Pursuant to the terms of the severance agreement, Ms. Taylor is entitled to receive, in addition to amounts currently due to her for salary through her resignation date, an amount equal to $450,000 payable in equal monthly installments through November 15, 2009. The Company will continue to contribute to the premium cost of coverage of Ms. Taylor under the Company's health insurance plans through February 15, 2010. The severance agreement supersedes her employment agreement and deferred stock award agreement each dated April 23, 2007, except for Section 7 of the employment agreement addressing non-disclosure of confidential information and restrictive covenants.
On February 16, 2009, the Company announced that it had entered into a Severance and General Release Agreement with P. Douglas Ford, dated as of February 12, 2009 in connection with his resignation as Chief Financial Officer and Secretary of the Company, effective February 16, 2009.
Pursuant to the terms of the severance agreement, Mr. Ford is entitled to receive, in addition to amounts currently due to him for salary and benefits through his resignation date, an amount equal to $281,250 payable in equal monthly installments through November 15, 2009. The Company will continue to contribute to the premium cost of coverage of Mr. Ford under the Company's health insurance plans through February 15, 2010.
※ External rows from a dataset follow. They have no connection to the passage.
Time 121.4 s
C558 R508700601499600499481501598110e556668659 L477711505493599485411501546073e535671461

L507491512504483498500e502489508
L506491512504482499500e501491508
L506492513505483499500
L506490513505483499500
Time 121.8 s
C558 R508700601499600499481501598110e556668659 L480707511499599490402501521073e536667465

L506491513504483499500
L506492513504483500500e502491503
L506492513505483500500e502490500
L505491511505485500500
On February 12, 2009 the Board of Directors also elected Russell Hall as President and Chief Executive Officer. Mr. Hall, age 51, has been with the Company since 2000 and most recently has been responsible for its Trotters, SoftWalk and Chambers divisions. In connection with his appointment, Mr. Hall's annual salary will be $340,000.
There is no arrangement or understanding between Mr. Hall and any other person, pursuant to which Mr. Hall is to be selected as an officer of the Company that would require disclosure under Item 401(b) of Regulation S-K. Additionally, there is no family relationship between Mr. Hall and any other person that would require disclosure under Item 401(d) of Regulation S-K. Mr. Hall is not a party to any transactions that would require disclosure under Item 404(a) of Regulation S-K.
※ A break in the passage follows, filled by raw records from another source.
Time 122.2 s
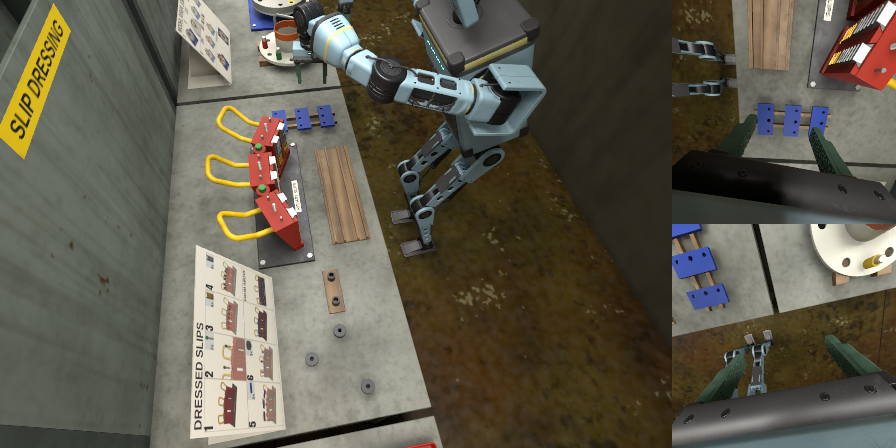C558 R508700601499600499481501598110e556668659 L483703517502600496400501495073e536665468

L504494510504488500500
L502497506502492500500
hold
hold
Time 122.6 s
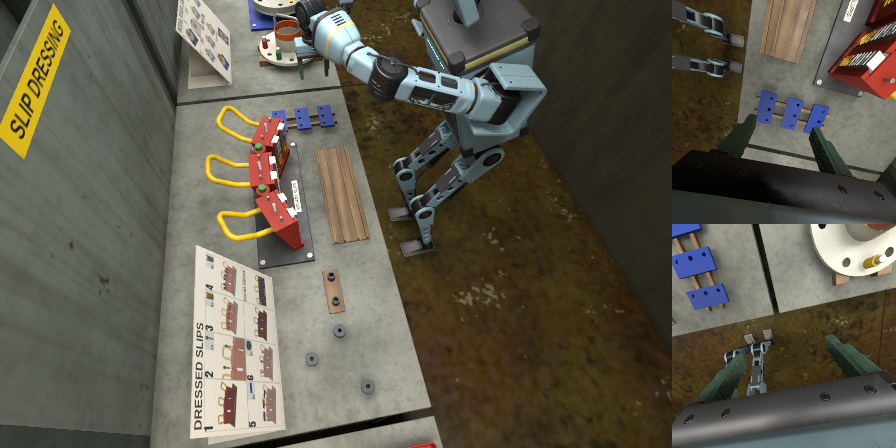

On February 12, 2009 the Board of Directors also elected Dennis Nelson as Chief Financial Officer and Secretary. Mr. Nelson, age 36, has served as the Company's controller since June 2008. For more than five years prior to that time he served as the Director of Finance for TaylorMade-adidas Golf Company. In connection with his appointment, Mr. Nelson's annual salary will be $145,000.
There is no arrangement or understanding between Mr. Nelson and any other person, pursuant to which Mr. Nelson is to be selected as an officer of the Company that would require disclosure under Item 401(b) of Regulation S-K. Additionally, there is no family relationship between Mr. Nelson and any other person that would require disclosure under Item 401(d) of Regulation S-K. Mr. Nelson is not a party to any transactions that would require disclosure under Item 404(a) of Regulation S-K.
The Company's press release attached hereto as Exhibit 99.1, also announced these officer transitions.
(d) Exhibits
99.1 Press Release issued February 16, 2009.